2月24日放送の『中山泰秀のやすトラダムス』(Kiss FM KOBEで毎週日曜24:00-25:00放送)は、中山氏がTPP交渉参加問題について解説したほか、竹島問題をめぐる日韓関係などについて語った。
TPPのルール作りに参加しなければ、反対すら主張できない
中山 ワシントンを訪れていた安倍(晋三)首相が2月24日、オバマ大統領との初の日米首脳会談を終えて帰国しました。
焦点のTPP(環太平洋パートナーシップ協定)について両首脳は、「交渉参加に際し、一方的に全ての関税を撤廃することをあらかじめ約束することを求められるものではない」などとした共同声明を発表。
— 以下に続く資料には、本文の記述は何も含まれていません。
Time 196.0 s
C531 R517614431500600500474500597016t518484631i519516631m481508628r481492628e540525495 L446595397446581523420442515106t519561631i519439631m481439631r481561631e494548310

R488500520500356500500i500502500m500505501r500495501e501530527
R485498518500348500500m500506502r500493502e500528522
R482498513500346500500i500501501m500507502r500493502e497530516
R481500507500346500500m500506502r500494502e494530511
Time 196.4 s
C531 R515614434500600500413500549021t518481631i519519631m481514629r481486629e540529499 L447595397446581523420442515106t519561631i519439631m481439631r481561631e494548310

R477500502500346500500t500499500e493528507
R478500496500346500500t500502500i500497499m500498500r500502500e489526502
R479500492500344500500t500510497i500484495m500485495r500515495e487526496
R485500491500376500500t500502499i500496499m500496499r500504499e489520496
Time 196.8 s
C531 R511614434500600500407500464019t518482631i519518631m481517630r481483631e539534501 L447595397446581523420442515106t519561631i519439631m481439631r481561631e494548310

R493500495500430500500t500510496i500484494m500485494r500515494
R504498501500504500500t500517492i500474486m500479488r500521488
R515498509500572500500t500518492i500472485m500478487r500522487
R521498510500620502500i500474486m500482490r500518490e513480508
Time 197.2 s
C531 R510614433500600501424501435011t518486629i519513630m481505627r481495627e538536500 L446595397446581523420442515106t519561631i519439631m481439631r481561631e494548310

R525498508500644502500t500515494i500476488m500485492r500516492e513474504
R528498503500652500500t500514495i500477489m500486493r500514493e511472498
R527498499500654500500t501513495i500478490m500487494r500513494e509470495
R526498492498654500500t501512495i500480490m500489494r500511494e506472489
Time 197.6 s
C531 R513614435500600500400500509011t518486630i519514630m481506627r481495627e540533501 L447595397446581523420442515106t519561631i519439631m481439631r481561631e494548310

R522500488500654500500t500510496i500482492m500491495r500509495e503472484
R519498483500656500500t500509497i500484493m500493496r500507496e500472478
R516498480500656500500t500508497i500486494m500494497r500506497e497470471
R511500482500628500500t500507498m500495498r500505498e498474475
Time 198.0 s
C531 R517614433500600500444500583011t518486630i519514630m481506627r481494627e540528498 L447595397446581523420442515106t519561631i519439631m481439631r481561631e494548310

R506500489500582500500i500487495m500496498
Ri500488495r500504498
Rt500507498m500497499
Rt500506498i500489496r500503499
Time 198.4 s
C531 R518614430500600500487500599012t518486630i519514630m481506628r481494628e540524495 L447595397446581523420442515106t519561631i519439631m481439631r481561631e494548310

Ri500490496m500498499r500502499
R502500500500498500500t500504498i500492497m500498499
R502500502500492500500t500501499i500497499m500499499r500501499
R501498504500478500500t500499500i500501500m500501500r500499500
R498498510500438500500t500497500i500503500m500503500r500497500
安倍首相は、聖域なき関税撤廃が前提ではないことが確認されたとして、早期に交渉参加を決断したい考えだと報じられました。
今回の日米首脳会談に関する報道は、各国のメディアによって大きく異なるようです。例えば、中国メディアは安倍首相が米国側に冷遇されたとする否定的な報道ぶりである一方、韓国のあるメディアは日米関係の改善によって、米韓あるいは日米韓の関係にもプラスになると評価しています。
色々な意見がありますが、私は前民主党政権の3年3カ月で崩れた日米関係を再構築する良いきっかけになったと思います。米国政府は安倍首相をリラックスした雰囲気で歓迎してくれたと感じましたし、会談も和やかなムードで進み、両首脳が歩み寄る様子も見られました。
普天間基地移設問題をめぐる鳩山(由紀夫)元首相の「トラストミー」発言をはじめ、民主党政権の失政の繰り返しで日本の信用が損なわれていた中、オバマ大統領も久々に“打てば響く”相手が来たと感じたのではないでしょうか。
国内では、日本がTPP交渉参加の場に引きずり出されたのでは、という意見もありますが、私はそうは思いません。自民党の政権公約集(Jファイル)には「聖域なき関税撤廃を前提条件とする以上は交渉に参加しない」と明記しており、安倍首相はその国民との約束にのっとって判断するとオバマ大統領に伝えてから会談に臨んでいます。
ですから、今後もしっかりと議論を重ねていくことが大事だと思います。また一方、食料自給率がカロリーベースで約40%と、多くを輸入に依存している日本が、今後いかに食料を安定的に供給すべきなのかを考える必要があります。
そのためにも、まずは世界に出てルール作りから参加し、決まったルールの中で国として最大限の利益を追求すべきではないでしょうか。例えば自分の住む街でも、より良い地域づくりをしようと思ったら、自治会の会合を開いて参加するのは当然です。